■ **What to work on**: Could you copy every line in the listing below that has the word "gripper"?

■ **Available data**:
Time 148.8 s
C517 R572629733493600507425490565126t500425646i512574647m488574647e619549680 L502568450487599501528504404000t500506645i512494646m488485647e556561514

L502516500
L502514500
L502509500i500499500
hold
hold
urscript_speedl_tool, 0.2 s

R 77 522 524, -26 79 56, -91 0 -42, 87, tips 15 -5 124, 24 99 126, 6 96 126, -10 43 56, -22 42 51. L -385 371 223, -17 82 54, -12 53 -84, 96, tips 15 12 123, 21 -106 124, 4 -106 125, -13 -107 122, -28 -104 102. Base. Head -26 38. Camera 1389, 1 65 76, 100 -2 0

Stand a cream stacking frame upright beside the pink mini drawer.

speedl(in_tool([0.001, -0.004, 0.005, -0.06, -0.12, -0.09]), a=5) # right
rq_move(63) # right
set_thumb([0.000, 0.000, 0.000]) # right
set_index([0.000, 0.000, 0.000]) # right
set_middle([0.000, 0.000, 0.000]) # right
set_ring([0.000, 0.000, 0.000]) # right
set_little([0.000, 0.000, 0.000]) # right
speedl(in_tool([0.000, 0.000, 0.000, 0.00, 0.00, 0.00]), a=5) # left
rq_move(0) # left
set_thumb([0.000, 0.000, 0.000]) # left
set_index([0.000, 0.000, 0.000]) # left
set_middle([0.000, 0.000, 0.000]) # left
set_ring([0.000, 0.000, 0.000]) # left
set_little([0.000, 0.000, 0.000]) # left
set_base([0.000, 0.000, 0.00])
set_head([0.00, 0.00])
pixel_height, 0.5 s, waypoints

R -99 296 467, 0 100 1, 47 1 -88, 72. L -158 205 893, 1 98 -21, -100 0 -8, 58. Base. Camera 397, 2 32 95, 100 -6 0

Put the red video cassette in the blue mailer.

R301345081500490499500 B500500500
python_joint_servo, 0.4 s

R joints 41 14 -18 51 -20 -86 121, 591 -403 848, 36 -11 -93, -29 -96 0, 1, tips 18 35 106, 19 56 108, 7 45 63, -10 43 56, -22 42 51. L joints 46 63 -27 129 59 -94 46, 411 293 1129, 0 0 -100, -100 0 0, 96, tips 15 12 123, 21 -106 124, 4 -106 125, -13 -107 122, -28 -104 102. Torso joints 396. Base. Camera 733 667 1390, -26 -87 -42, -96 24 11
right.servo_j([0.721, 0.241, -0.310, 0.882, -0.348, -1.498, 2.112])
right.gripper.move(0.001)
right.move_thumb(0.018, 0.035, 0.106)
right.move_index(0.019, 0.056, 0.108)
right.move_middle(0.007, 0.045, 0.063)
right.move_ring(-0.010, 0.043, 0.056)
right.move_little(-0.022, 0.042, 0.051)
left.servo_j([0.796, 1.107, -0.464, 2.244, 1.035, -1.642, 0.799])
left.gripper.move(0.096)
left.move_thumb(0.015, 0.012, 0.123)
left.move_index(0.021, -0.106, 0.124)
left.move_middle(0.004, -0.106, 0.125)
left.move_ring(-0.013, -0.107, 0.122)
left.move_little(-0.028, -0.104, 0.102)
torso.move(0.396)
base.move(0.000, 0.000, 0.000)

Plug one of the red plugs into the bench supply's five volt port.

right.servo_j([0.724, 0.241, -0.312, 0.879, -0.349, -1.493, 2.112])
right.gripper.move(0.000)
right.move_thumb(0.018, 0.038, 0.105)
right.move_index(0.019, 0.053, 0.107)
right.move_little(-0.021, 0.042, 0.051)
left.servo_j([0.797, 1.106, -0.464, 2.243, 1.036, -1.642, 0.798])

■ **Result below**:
right.gripper.move(0.001)
left.gripper.move(0.096)
right.gripper.move(0.000)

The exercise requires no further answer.